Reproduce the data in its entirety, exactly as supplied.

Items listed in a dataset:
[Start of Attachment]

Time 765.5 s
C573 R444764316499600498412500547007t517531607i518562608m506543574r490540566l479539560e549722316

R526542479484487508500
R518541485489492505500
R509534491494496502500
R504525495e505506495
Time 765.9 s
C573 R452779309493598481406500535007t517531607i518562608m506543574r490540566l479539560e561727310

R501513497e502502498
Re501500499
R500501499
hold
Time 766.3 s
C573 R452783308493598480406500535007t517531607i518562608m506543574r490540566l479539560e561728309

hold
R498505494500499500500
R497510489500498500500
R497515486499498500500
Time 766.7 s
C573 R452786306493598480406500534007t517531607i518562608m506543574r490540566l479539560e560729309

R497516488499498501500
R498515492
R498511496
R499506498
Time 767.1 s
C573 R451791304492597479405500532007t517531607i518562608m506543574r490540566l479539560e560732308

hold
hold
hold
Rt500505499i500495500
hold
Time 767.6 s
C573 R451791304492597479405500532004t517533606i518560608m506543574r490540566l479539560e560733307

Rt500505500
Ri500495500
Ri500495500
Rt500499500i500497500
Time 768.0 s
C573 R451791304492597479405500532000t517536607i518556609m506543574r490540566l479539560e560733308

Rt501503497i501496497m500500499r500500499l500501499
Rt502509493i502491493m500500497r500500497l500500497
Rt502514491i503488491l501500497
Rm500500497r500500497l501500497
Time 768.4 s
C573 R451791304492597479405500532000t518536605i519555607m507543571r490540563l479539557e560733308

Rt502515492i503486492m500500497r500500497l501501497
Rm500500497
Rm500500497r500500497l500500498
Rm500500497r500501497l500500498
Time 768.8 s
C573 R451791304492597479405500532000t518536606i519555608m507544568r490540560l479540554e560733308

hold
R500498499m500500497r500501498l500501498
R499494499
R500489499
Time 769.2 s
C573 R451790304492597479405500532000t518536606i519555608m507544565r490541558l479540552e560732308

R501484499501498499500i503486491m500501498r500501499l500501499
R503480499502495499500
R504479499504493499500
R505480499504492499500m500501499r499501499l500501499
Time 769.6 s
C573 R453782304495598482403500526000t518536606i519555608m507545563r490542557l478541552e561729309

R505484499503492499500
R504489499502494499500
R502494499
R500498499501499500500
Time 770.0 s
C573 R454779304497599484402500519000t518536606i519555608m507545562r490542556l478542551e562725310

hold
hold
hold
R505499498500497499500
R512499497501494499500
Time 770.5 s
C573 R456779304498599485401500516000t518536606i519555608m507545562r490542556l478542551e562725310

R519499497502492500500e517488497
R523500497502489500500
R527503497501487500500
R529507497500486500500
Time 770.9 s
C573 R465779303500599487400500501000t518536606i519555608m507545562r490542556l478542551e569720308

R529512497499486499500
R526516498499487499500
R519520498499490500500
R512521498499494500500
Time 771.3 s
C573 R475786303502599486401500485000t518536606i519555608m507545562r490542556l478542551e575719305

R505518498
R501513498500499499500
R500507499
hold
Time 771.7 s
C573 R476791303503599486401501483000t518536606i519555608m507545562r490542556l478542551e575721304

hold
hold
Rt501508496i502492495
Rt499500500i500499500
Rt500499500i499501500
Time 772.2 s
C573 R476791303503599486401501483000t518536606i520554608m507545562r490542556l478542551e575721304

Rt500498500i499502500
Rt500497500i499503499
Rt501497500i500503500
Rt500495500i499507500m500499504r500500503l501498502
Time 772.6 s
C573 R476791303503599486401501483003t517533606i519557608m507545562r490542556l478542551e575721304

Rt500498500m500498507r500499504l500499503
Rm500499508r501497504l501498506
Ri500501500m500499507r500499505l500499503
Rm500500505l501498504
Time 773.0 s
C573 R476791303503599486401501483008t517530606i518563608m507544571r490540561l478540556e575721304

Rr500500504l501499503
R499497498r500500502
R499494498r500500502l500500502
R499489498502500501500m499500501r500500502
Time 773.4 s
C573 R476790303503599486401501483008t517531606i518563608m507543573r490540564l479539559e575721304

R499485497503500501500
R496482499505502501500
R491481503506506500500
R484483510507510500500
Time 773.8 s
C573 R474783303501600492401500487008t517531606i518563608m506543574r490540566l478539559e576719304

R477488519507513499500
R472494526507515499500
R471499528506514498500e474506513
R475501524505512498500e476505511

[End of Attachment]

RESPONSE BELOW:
Time 765.5 s
C573 R444764316499600498412500547007t517531607i518562608m506543574r490540566l479539560e549722316

R526542479484487508500
R518541485489492505500
R509534491494496502500
R504525495e505506495
Time 765.9 s
C573 R452779309493598481406500535007t517531607i518562608m506543574r490540566l479539560e561727310

R501513497e502502498
Re501500499
R500501499
hold
Time 766.3 s
C573 R452783308493598480406500535007t517531607i518562608m506543574r490540566l479539560e561728309

hold
R498505494500499500500
R497510489500498500500
R497515486499498500500
Time 766.7 s
C573 R452786306493598480406500534007t517531607i518562608m506543574r490540566l479539560e560729309

R497516488499498501500
R498515492
R498511496
R499506498
Time 767.1 s
C573 R451791304492597479405500532007t517531607i518562608m506543574r490540566l479539560e560732308

hold
hold
hold
Rt500505499i500495500
hold
Time 767.6 s
C573 R451791304492597479405500532004t517533606i518560608m506543574r490540566l479539560e560733307

Rt500505500
Ri500495500
Ri500495500
Rt500499500i500497500
Time 768.0 s
C573 R451791304492597479405500532000t517536607i518556609m506543574r490540566l479539560e560733308

Rt501503497i501496497m500500499r500500499l500501499
Rt502509493i502491493m500500497r500500497l500500497
Rt502514491i503488491l501500497
Rm500500497r500500497l501500497
Time 768.4 s
C573 R451791304492597479405500532000t518536605i519555607m507543571r490540563l479539557e560733308

Rt502515492i503486492m500500497r500500497l501501497
Rm500500497
Rm500500497r500500497l500500498
Rm500500497r500501497l500500498
Time 768.8 s
C573 R451791304492597479405500532000t518536606i519555608m507544568r490540560l479540554e560733308

hold
R500498499m500500497r500501498l500501498
R499494499
R500489499
Time 769.2 s
C573 R451790304492597479405500532000t518536606i519555608m507544565r490541558l479540552e560732308

R501484499501498499500i503486491m500501498r500501499l500501499
R503480499502495499500
R504479499504493499500
R505480499504492499500m500501499r499501499l500501499
Time 769.6 s
C573 R453782304495598482403500526000t518536606i519555608m507545563r490542557l478541552e561729309

R505484499503492499500
R504489499502494499500
R502494499
R500498499501499500500
Time 770.0 s
C573 R454779304497599484402500519000t518536606i519555608m507545562r490542556l478542551e562725310

hold
hold
hold
R505499498500497499500
R512499497501494499500
Time 770.5 s
C573 R456779304498599485401500516000t518536606i519555608m507545562r490542556l478542551e562725310

R519499497502492500500e517488497
R523500497502489500500
R527503497501487500500
R529507497500486500500
Time 770.9 s
C573 R465779303500599487400500501000t518536606i519555608m507545562r490542556l478542551e569720308

R529512497499486499500
R526516498499487499500
R519520498499490500500
R512521498499494500500
Time 771.3 s
C573 R475786303502599486401500485000t518536606i519555608m507545562r490542556l478542551e575719305

R505518498
R501513498500499499500
R500507499
hold
Time 771.7 s
C573 R476791303503599486401501483000t518536606i519555608m507545562r490542556l478542551e575721304

hold
hold
Rt501508496i502492495
Rt499500500i500499500
Rt500499500i499501500
Time 772.2 s
C573 R476791303503599486401501483000t518536606i520554608m507545562r490542556l478542551e575721304

Rt500498500i499502500
Rt500497500i499503499
Rt501497500i500503500
Rt500495500i499507500m500499504r500500503l501498502
Time 772.6 s
C573 R476791303503599486401501483003t517533606i519557608m507545562r490542556l478542551e575721304

Rt500498500m500498507r500499504l500499503
Rm500499508r501497504l501498506
Ri500501500m500499507r500499505l500499503
Rm500500505l501498504
Time 773.0 s
C573 R476791303503599486401501483008t517530606i518563608m507544571r490540561l478540556e575721304

Rr500500504l501499503
R499497498r500500502
R499494498r500500502l500500502
R499489498502500501500m499500501r500500502
Time 773.4 s
C573 R476790303503599486401501483008t517531606i518563608m507543573r490540564l479539559e575721304

R499485497503500501500
R496482499505502501500
R491481503506506500500
R484483510507510500500
Time 773.8 s
C573 R474783303501600492401500487008t517531606i518563608m506543574r490540566l478539559e576719304

R477488519507513499500
R472494526507515499500
R471499528506514498500e474506513
R475501524505512498500e476505511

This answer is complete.